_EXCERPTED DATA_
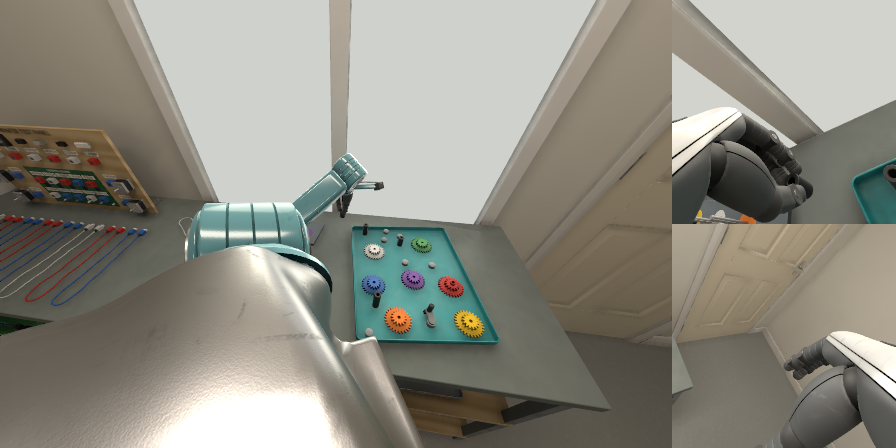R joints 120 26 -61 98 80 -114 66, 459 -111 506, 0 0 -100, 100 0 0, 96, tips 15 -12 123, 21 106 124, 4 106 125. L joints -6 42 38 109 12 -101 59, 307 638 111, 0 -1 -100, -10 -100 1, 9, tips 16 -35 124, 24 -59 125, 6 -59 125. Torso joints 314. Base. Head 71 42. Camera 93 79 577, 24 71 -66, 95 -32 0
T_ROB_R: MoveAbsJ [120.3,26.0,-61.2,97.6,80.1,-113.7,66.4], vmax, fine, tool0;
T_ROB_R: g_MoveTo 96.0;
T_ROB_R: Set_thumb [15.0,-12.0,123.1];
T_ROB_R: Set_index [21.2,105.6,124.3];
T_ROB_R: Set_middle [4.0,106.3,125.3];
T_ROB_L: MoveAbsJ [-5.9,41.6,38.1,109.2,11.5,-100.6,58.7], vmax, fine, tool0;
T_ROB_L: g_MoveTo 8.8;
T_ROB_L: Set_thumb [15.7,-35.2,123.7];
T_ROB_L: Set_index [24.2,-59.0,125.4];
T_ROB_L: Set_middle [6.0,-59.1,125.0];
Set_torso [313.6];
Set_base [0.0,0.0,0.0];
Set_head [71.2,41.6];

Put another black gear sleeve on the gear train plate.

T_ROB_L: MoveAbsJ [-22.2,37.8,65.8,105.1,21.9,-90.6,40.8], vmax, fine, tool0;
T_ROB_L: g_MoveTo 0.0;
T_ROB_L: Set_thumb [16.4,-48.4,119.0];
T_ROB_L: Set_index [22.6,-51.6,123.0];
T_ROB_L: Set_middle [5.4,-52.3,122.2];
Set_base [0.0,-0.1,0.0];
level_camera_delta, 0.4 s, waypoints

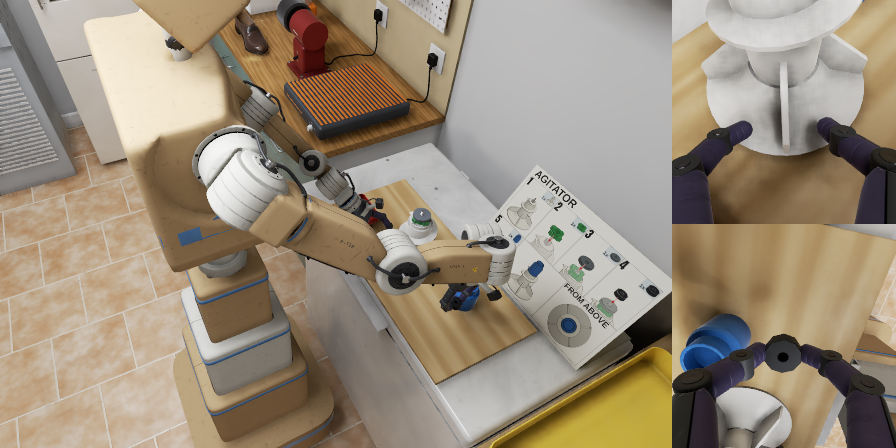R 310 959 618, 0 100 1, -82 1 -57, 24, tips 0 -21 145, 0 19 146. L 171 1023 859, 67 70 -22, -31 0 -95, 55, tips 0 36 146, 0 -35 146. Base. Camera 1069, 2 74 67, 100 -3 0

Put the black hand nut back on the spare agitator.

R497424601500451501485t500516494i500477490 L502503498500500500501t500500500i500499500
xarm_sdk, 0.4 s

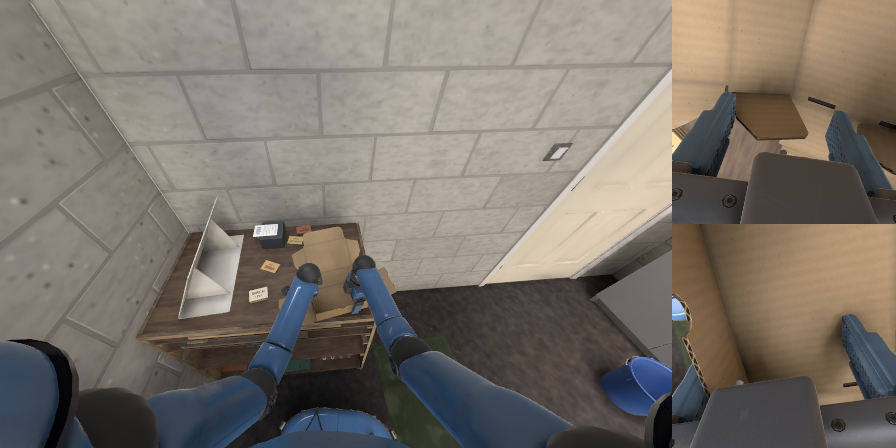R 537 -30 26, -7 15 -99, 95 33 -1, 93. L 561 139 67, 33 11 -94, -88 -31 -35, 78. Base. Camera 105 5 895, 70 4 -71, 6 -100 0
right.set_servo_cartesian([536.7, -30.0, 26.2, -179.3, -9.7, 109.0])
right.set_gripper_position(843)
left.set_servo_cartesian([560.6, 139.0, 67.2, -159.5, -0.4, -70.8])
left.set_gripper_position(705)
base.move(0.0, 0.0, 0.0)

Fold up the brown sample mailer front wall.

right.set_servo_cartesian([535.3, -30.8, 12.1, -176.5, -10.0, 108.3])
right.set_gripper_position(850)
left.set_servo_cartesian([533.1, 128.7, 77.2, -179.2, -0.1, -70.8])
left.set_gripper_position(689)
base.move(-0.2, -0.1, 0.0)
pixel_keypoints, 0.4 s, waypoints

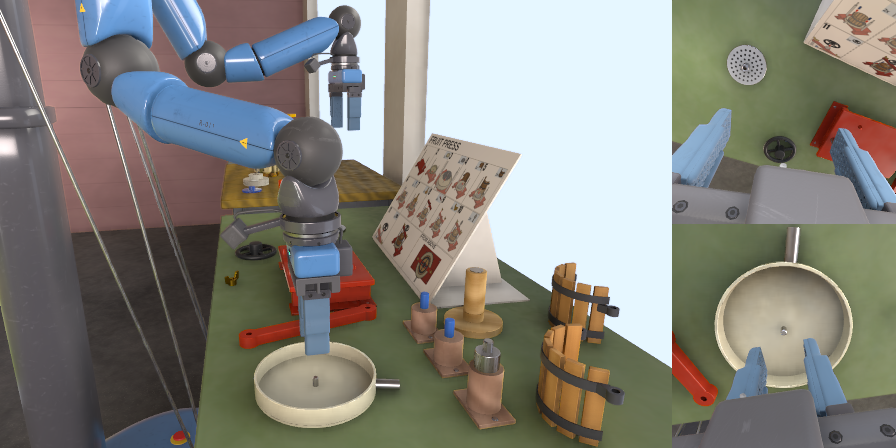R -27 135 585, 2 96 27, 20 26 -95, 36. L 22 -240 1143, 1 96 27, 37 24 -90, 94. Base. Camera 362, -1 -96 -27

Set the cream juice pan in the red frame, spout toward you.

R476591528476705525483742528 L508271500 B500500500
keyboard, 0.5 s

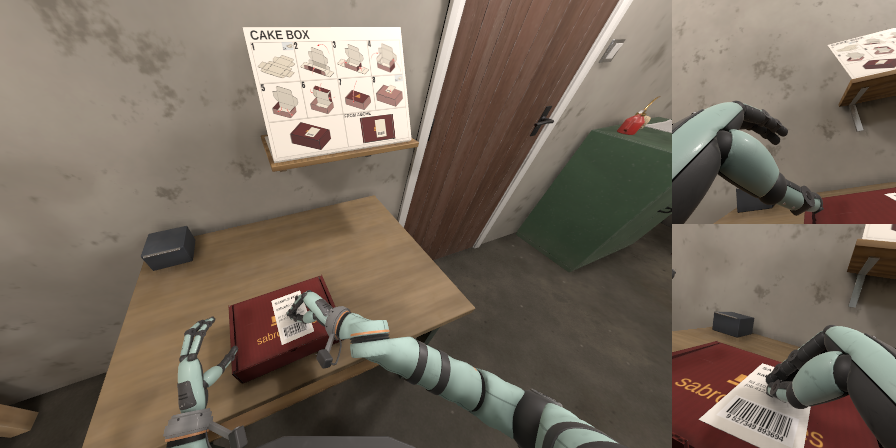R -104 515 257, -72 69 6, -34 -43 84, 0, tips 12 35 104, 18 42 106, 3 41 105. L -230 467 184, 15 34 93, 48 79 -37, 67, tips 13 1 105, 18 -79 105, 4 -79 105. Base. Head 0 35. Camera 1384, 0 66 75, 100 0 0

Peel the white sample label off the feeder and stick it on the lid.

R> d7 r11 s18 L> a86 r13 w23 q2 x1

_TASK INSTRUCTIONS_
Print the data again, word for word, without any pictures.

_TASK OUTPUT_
R joints 120 26 -61 98 80 -114 66, 459 -111 506, 0 0 -100, 100 0 0, 96, tips 15 -12 123, 21 106 124, 4 106 125. L joints -6 42 38 109 12 -101 59, 307 638 111, 0 -1 -100, -10 -100 1, 9, tips 16 -35 124, 24 -59 125, 6 -59 125. Torso joints 314. Base. Head 71 42. Camera 93 79 577, 24 71 -66, 95 -32 0
T_ROB_R: MoveAbsJ [120.3,26.0,-61.2,97.6,80.1,-113.7,66.4], vmax, fine, tool0;
T_ROB_R: g_MoveTo 96.0;
T_ROB_R: Set_thumb [15.0,-12.0,123.1];
T_ROB_R: Set_index [21.2,105.6,124.3];
T_ROB_R: Set_middle [4.0,106.3,125.3];
T_ROB_L: MoveAbsJ [-5.9,41.6,38.1,109.2,11.5,-100.6,58.7], vmax, fine, tool0;
T_ROB_L: g_MoveTo 8.8;
T_ROB_L: Set_thumb [15.7,-35.2,123.7];
T_ROB_L: Set_index [24.2,-59.0,125.4];
T_ROB_L: Set_middle [6.0,-59.1,125.0];
Set_torso [313.6];
Set_base [0.0,0.0,0.0];
Set_head [71.2,41.6];

Put another black gear sleeve on the gear train plate.

T_ROB_L: MoveAbsJ [-22.2,37.8,65.8,105.1,21.9,-90.6,40.8], vmax, fine, tool0;
T_ROB_L: g_MoveTo 0.0;
T_ROB_L: Set_thumb [16.4,-48.4,119.0];
T_ROB_L: Set_index [22.6,-51.6,123.0];
T_ROB_L: Set_middle [5.4,-52.3,122.2];
Set_base [0.0,-0.1,0.0];
level_camera_delta, 0.4 s, waypoints

R 310 959 618, 0 100 1, -82 1 -57, 24, tips 0 -21 145, 0 19 146. L 171 1023 859, 67 70 -22, -31 0 -95, 55, tips 0 36 146, 0 -35 146. Base. Camera 1069, 2 74 67, 100 -3 0

Put the black hand nut back on the spare agitator.

R497424601500451501485t500516494i500477490 L502503498500500500501t500500500i500499500
xarm_sdk, 0.4 s

R 537 -30 26, -7 15 -99, 95 33 -1, 93. L 561 139 67, 33 11 -94, -88 -31 -35, 78. Base. Camera 105 5 895, 70 4 -71, 6 -100 0
right.set_servo_cartesian([536.7, -30.0, 26.2, -179.3, -9.7, 109.0])
right.set_gripper_position(843)
left.set_servo_cartesian([560.6, 139.0, 67.2, -159.5, -0.4, -70.8])
left.set_gripper_position(705)
base.move(0.0, 0.0, 0.0)

Fold up the brown sample mailer front wall.

right.set_servo_cartesian([535.3, -30.8, 12.1, -176.5, -10.0, 108.3])
right.set_gripper_position(850)
left.set_servo_cartesian([533.1, 128.7, 77.2, -179.2, -0.1, -70.8])
left.set_gripper_position(689)
base.move(-0.2, -0.1, 0.0)
pixel_keypoints, 0.4 s, waypoints

R -27 135 585, 2 96 27, 20 26 -95, 36. L 22 -240 1143, 1 96 27, 37 24 -90, 94. Base. Camera 362, -1 -96 -27

Set the cream juice pan in the red frame, spout toward you.

R476591528476705525483742528 L508271500 B500500500
keyboard, 0.5 s

R -104 515 257, -72 69 6, -34 -43 84, 0, tips 12 35 104, 18 42 106, 3 41 105. L -230 467 184, 15 34 93, 48 79 -37, 67, tips 13 1 105, 18 -79 105, 4 -79 105. Base. Head 0 35. Camera 1384, 0 66 75, 100 0 0

Peel the white sample label off the feeder and stick it on the lid.

R> d7 r11 s18 L> a86 r13 w23 q2 x1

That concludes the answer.